One thing that makes such dialogue difficult is the assumption on the part of some participants -- and in truth these could be either the "conservative" or the "liberal" participants -- that the world's population can be cleanly split into two groups. If you don't agree with their side, you must belong to the other side.

The reality is that Christian theology is a rich spectrum of ideas, and they can't all be squished into a nice, neat little dichotomy. There are too many angles, too many nuances, to divide the world like this.

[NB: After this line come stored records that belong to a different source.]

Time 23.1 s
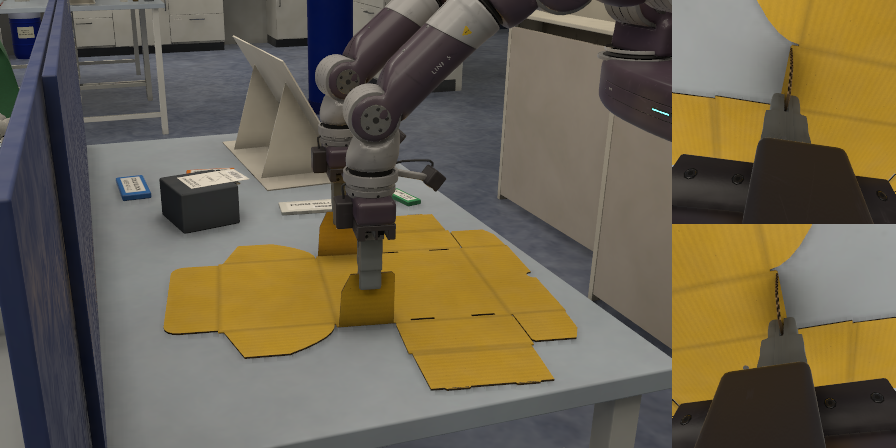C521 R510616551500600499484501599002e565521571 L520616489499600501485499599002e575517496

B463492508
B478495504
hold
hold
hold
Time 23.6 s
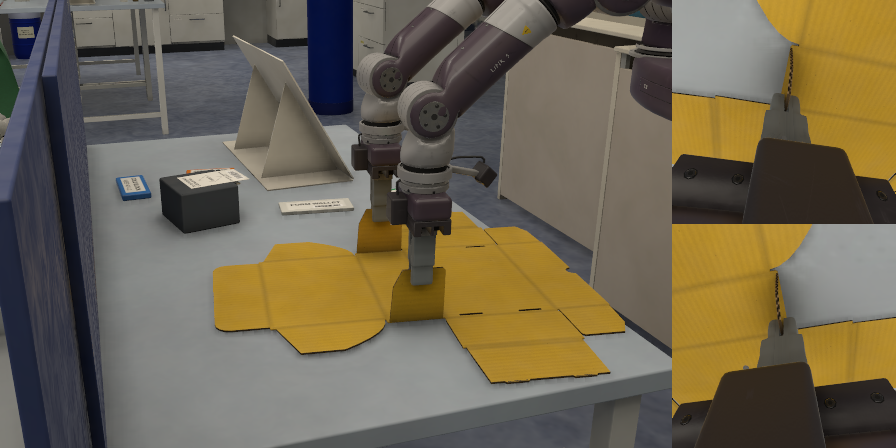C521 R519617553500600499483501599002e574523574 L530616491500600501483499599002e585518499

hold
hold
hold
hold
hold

That's not to say labels are never appropriate. Labels can be a beneficial shorthand for describing complex theology. If we hear that someone is a Catholic or an Anabaptist, a Calvinist or an Arminian, a Lutheran or a Pentecostal, we already know a few things about that person's beliefs and/or practices. And though these groups have their differences, Christianity is big enough to include all of them.

So the problem is not in labeling per se, but in choosing overly broad labels that don't acknowledge this rich diversity. In a recent post Bob at I am a Christian Too looks at an article by Peter Berger titled Going to Extremes, which examines the pitfalls of fundamentalism and relativism.

Unfortunately, these two extremes feed off one another, each becoming the bogeyman the other side fears. If your worldview allows for no choices but a blind certainty about everything or an absolute rejection of absolutes, it's easy to imagine that most of the world falls in line with the opposing side, no matter which side is yours.

The reality is that each side grasps a part of the truth. Fundamentalists understand that there do exist abolute truths, and relativists grasp that no finite human can be omniscient. It is only when we embrace both of these truths that we are confronted by the reality that some of our cherished beliefs just might by wrong. That realization makes dialogue not just desirable but necessary. Challenges to our beliefs help us clarify our thoughts and refine our understanding.

A retreat into certainty can blind us to the truth just as surely as a retreat into relativism.